It appears NAEP administrators have short memories. At this year’s event, there was no mention of the analysis offered by the experts on last year’s panel. When an audience member asked about the discrepancy between math and reading scores, the NAEP official taking questions merely shrugged. “We don’t seem to know how to move the scores for reading but we do for math,” was all she offered—along with an aside about how the “Reading Wars” seem to be back.

That’s a reference to a debate that erupted in the 1990s about the best way to teach children how to sound out words. Thanks to reporting by radio journalist Emily Hanford, it’s recently become clear that many children still aren’t being taught phonics in the systematic way that is backed by abundant scientific evidence. That news seems to have also reached Education Secretary Betsy DeVos, who spoke at the “NAEP Day” event. In addition to touting school choice as the remedy for low reading scores, DeVos blamed them on teachers, declaring that “America’s educators know what it takes to teach a student to read”—meaning phonics. In fact, that’s the problem: many educators don’t know, due to deficiencies in their training. Nor have they been informed about the need to build knowledge to boost comprehension—which is perhaps an even more widespread problem, and certainly one that has been more overlooked.

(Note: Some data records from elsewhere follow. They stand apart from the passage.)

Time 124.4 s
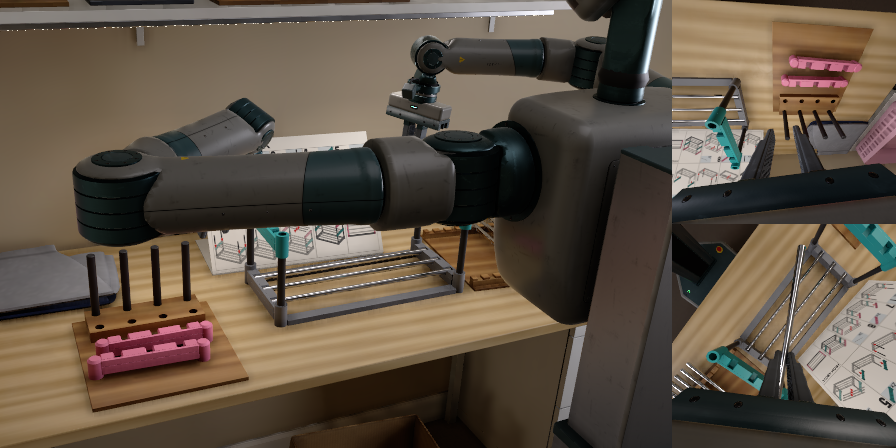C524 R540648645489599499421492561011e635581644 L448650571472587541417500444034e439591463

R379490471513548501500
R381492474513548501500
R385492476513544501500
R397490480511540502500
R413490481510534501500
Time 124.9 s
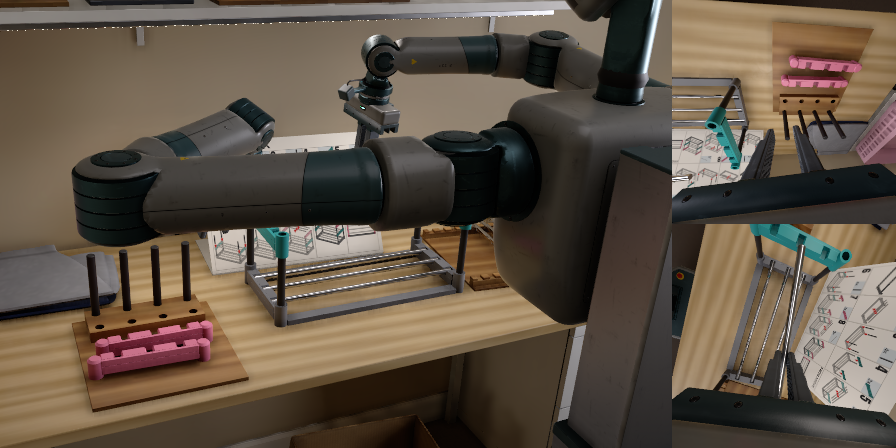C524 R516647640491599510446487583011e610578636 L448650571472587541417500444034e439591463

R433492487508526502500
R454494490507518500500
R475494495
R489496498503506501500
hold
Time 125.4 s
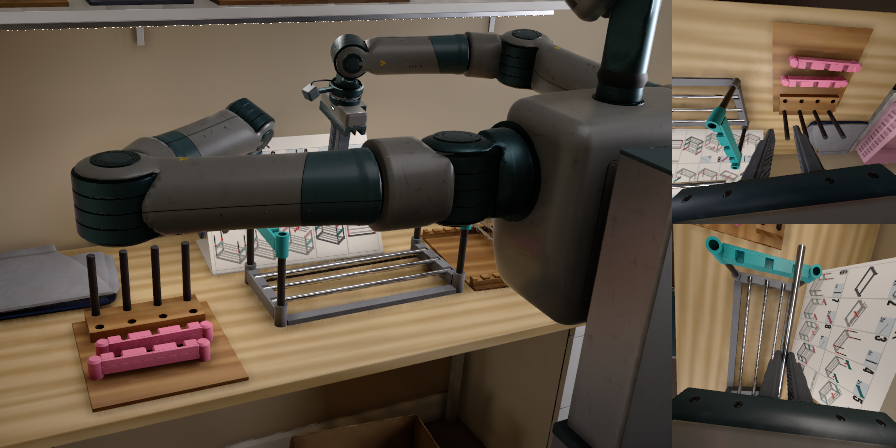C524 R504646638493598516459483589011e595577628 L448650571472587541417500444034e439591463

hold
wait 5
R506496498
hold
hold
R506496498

This year’s NAEP Day panel, composed of educators and state education officials, also failed to mention the elephant in the room identified by the panel last year. Although the topic was educational equity, no one brought up the difference in access to knowledge between kids from wealthier, more educated families and their less privileged peers—or the fact that schools are failing to build knowledge for the children who need it most. Instead, the panelists urged the usual recommendations: the need to have high expectations for all students, the importance of basing interventions on data.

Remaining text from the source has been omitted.